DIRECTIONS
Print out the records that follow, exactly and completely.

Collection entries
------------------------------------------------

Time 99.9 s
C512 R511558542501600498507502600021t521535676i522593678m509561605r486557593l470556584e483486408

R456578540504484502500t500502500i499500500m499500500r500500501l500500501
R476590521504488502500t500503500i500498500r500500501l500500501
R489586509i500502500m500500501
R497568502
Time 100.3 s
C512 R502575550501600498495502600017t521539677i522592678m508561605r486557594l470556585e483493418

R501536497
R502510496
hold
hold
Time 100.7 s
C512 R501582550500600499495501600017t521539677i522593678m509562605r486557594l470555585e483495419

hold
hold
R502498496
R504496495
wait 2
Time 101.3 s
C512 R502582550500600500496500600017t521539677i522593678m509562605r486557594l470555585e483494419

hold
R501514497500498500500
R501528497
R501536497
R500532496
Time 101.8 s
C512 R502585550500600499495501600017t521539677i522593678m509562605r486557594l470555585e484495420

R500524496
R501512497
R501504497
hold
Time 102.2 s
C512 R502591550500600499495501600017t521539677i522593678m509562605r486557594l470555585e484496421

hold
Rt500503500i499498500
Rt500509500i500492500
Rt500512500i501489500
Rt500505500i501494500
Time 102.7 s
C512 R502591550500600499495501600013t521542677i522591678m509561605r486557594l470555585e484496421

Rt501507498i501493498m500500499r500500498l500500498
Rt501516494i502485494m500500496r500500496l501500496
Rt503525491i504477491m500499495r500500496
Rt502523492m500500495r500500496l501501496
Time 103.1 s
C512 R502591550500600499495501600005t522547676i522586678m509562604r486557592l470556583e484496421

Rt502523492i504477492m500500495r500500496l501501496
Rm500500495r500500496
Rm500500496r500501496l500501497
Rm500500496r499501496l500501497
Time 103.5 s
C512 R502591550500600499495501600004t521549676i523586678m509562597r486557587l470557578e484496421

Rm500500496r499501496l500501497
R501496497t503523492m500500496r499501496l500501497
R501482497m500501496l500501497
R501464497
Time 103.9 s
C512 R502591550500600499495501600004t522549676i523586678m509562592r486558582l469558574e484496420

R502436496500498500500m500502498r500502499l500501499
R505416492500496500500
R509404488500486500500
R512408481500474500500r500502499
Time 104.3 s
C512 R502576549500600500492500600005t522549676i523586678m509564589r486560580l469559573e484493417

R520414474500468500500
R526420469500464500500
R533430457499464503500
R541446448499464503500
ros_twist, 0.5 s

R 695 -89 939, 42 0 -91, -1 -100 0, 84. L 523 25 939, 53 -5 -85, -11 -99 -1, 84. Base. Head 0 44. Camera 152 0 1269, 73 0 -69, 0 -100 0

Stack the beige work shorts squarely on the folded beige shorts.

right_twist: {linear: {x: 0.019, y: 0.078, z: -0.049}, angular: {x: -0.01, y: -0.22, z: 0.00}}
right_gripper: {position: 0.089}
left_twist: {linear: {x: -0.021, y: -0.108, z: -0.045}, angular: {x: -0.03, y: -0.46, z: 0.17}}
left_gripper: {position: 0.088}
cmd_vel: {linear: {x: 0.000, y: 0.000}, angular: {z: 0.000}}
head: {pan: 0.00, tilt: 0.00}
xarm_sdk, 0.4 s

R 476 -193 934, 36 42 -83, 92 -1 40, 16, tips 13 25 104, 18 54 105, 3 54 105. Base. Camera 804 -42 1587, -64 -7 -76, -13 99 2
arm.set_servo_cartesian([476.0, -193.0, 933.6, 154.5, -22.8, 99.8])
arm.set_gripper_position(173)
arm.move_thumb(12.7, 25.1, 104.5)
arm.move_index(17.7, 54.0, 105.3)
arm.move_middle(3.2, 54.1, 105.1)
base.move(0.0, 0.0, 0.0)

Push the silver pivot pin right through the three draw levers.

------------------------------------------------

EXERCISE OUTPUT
Time 99.9 s
C512 R511558542501600498507502600021t521535676i522593678m509561605r486557593l470556584e483486408

R456578540504484502500t500502500i499500500m499500500r500500501l500500501
R476590521504488502500t500503500i500498500r500500501l500500501
R489586509i500502500m500500501
R497568502
Time 100.3 s
C512 R502575550501600498495502600017t521539677i522592678m508561605r486557594l470556585e483493418

R501536497
R502510496
hold
hold
Time 100.7 s
C512 R501582550500600499495501600017t521539677i522593678m509562605r486557594l470555585e483495419

hold
hold
R502498496
R504496495
wait 2
Time 101.3 s
C512 R502582550500600500496500600017t521539677i522593678m509562605r486557594l470555585e483494419

hold
R501514497500498500500
R501528497
R501536497
R500532496
Time 101.8 s
C512 R502585550500600499495501600017t521539677i522593678m509562605r486557594l470555585e484495420

R500524496
R501512497
R501504497
hold
Time 102.2 s
C512 R502591550500600499495501600017t521539677i522593678m509562605r486557594l470555585e484496421

hold
Rt500503500i499498500
Rt500509500i500492500
Rt500512500i501489500
Rt500505500i501494500
Time 102.7 s
C512 R502591550500600499495501600013t521542677i522591678m509561605r486557594l470555585e484496421

Rt501507498i501493498m500500499r500500498l500500498
Rt501516494i502485494m500500496r500500496l501500496
Rt503525491i504477491m500499495r500500496
Rt502523492m500500495r500500496l501501496
Time 103.1 s
C512 R502591550500600499495501600005t522547676i522586678m509562604r486557592l470556583e484496421

Rt502523492i504477492m500500495r500500496l501501496
Rm500500495r500500496
Rm500500496r500501496l500501497
Rm500500496r499501496l500501497
Time 103.5 s
C512 R502591550500600499495501600004t521549676i523586678m509562597r486557587l470557578e484496421

Rm500500496r499501496l500501497
R501496497t503523492m500500496r499501496l500501497
R501482497m500501496l500501497
R501464497
Time 103.9 s
C512 R502591550500600499495501600004t522549676i523586678m509562592r486558582l469558574e484496420

R502436496500498500500m500502498r500502499l500501499
R505416492500496500500
R509404488500486500500
R512408481500474500500r500502499
Time 104.3 s
C512 R502576549500600500492500600005t522549676i523586678m509564589r486560580l469559573e484493417

R520414474500468500500
R526420469500464500500
R533430457499464503500
R541446448499464503500
ros_twist, 0.5 s

R 695 -89 939, 42 0 -91, -1 -100 0, 84. L 523 25 939, 53 -5 -85, -11 -99 -1, 84. Base. Head 0 44. Camera 152 0 1269, 73 0 -69, 0 -100 0

Stack the beige work shorts squarely on the folded beige shorts.

right_twist: {linear: {x: 0.019, y: 0.078, z: -0.049}, angular: {x: -0.01, y: -0.22, z: 0.00}}
right_gripper: {position: 0.089}
left_twist: {linear: {x: -0.021, y: -0.108, z: -0.045}, angular: {x: -0.03, y: -0.46, z: 0.17}}
left_gripper: {position: 0.088}
cmd_vel: {linear: {x: 0.000, y: 0.000}, angular: {z: 0.000}}
head: {pan: 0.00, tilt: 0.00}
xarm_sdk, 0.4 s

R 476 -193 934, 36 42 -83, 92 -1 40, 16, tips 13 25 104, 18 54 105, 3 54 105. Base. Camera 804 -42 1587, -64 -7 -76, -13 99 2
arm.set_servo_cartesian([476.0, -193.0, 933.6, 154.5, -22.8, 99.8])
arm.set_gripper_position(173)
arm.move_thumb(12.7, 25.1, 104.5)
arm.move_index(17.7, 54.0, 105.3)
arm.move_middle(3.2, 54.1, 105.1)
base.move(0.0, 0.0, 0.0)

Push the silver pivot pin right through the three draw levers.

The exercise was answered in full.